The modern Macedonian issue was born after the 2nd WW. The northern part of the Macedonian area belonged to Titoist Yugoslavia and was inhabited mainly by Slavs. The southern Macedonian area belonged to Greece, was more or less ethnically homogenized – particularly after the exchange of populations between Greece and Turkey – but also contained a Slavic ethnic minority. Before the 2nd WW the Macedonian area was claimed by Bulgaria also, by trying to patronize its Slavic populations. Yugoslavia, in order to secure its southern area – from both Greece and Bulgaria – promoted a distinct Macedonian identity for the people of its southern area. A necessary corollary of this was the promotion of irredentism as the whole Macedonian area was considered the rightful home of the Slavomacedonian people. As usually happens in such cases, the creation of a modern national identity tries to find roots in the ancient times: thus, the ridiculous Slavomacedonian claim on Alexander the Great and the ancient Macedonian kingdom that was, in the end, part of the Greek world.
On the other hand, Greece promoted its own irredentism by claiming that the whole Macedonia – and the Macedonian identity – belong to it. The internal Greek politics and particularly the Greek civil war painted in blood this project. The situation was stabilized during the Cold War era as the two main adversaries belonged to different camps. However, with the collapse of the Eastern bloc and particularly with the bloody disintegration of Yugoslavia under the auspices of the Western imperialisms, the whole situation destabilized abruptly. The big Western powers (the US and the EU) strived to expand their spheres of influence in the Balkans. Local elites and emerging bourgeoisies tried to expand their spaces and maneuvered between the big players. All of them fomented nationalisms as a means for their plans.
This is exactly what happened with the small former Yugoslav Republic of Macedonia (FYROM). Once becoming separated from old Yugoslavia, it faced an acute existential problem as its miniscule political and economic size made it almost unviable. On top of that, the increase of its Albanian population endangered further its unity. This resulted in the exaggerated promotion of the Macedonian identity and the concomitant irredentism.
On the other side, Greek capitalism actually invaded economically FYROM’s and became one of the main Western economic powers in its economy. This was facilitated by FYROM’s drag in the EU’s orbit. Ironically, the bigger the political controversies between FYROM and Greece the bigger the economic influence of the latter in the former. Of course, all these under the wings and succumbing to the prevailing interests of the bigger Western powers. This resulted in a new stalemate: Greece blocked the further political integration of FYROM in the EU and NATO unless it dropped its Macedonian claims.

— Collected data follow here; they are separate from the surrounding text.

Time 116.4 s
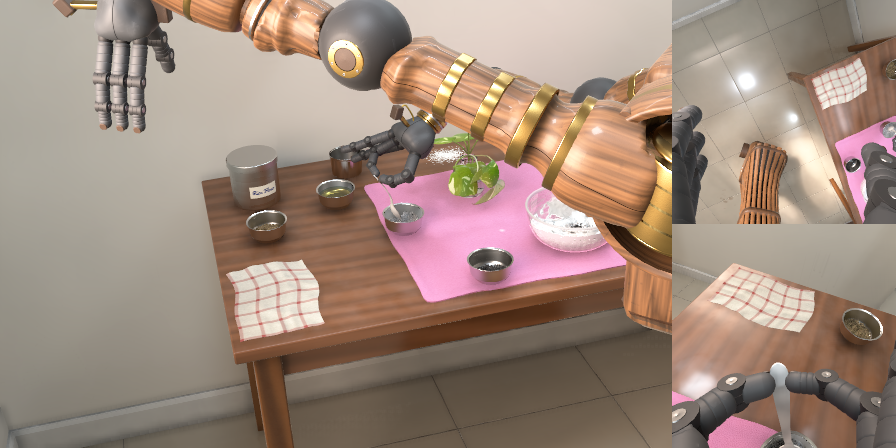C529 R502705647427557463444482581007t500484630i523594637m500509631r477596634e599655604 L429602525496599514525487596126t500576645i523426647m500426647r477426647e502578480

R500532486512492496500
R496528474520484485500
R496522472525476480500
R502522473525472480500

Recently, this stalemate became strained. The resurgence of Russia led the West to try to secure as much of the Balkan area it can under its influence. Thus, the incorporation of Montenegro, FYROM and possibly Serbia into NATO became a priority. This goes together with their incorporation in the EU (despite the increasing tensions between the US and the EU). For this reason, the West proceeds – extremely heavy-handedly and by blatantly neglecting existing political, social and national balances – to rearrange relationships and even to redraw borders in the very volatile Balkan area (which has produced several wars in the not very distant past).
The Prespes agreement between Greece and FYROM is such a case. First, the West instigated almost openly a governmental change in FYROM by marginalizing a part of its elite that was subservient to the West but at the same time wanted a better deal with Greece. Then, the West employed the weak and completely subservient to US interests SYRIZA government to pass hurriedly a settlement with FYROM. The end result is a disaster for the peoples of the Balkans. Irrespective of the technical details of the agreement which do not matter, its authoritarian imperialist imposition aggravates nationalist tensions in both countries. Of course, the West is indifferent to this so long as it passes its plans. Afterall, in the end, it can play also with local nationalisms.

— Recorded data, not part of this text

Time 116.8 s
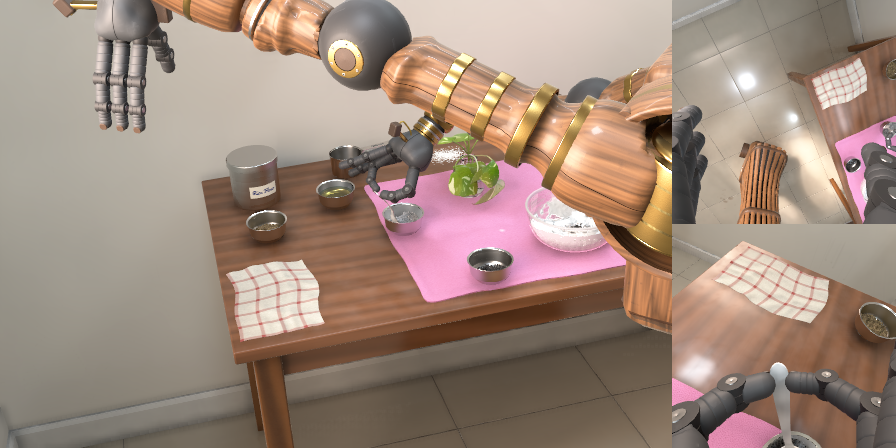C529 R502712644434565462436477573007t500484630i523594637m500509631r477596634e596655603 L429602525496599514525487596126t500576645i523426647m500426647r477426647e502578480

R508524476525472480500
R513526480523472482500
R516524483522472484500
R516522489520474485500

But there is a problem in these imperialist games: at some point people have to vote. Such a point was the referendum in FYROM. Despite the blatant Western intervention in internal affairs and the lack of even a major political party opposing the agreement (as the FYROM elite is terribly weak, corrupted and depended from the West), the majority of the population voted with their feet and by a meagre participation actually rejected the agreement. This was a terrible slap in the face to the Western arrogance. Furthermore, it showed the rapidly diminishing charm of the EU as the sweetener of joining it (and supposedly gaining economically) was turned down. Spontaneously, the people of the poorer Balkan country have probably sensed something that the Greek people learned through pain and tears the recent years: the EU is not the paradise but the hell for the peoples and for the countries laying in its periphery.
Nevertheless, the West did not learn its lesson and proceeds with greater impertinence. All of them – big and small, from NATO’s general secretary and the German foreign ministry to the preposterous Greek SYRIZA and FYROM politicians – pronounce the referendum as a success and demanded the implementation of the agreement. Their ludicrous argument is that 91% of those voting (that were merely the 35% of the eligible voters) supported the agreement. It does not require great intelligence to grasp that this is a direct insult to the very basic rules of democracy. Wouldn’t it be better if only a few ‘enlightened elites’ and foreign agents had voting rights instead of the whole population?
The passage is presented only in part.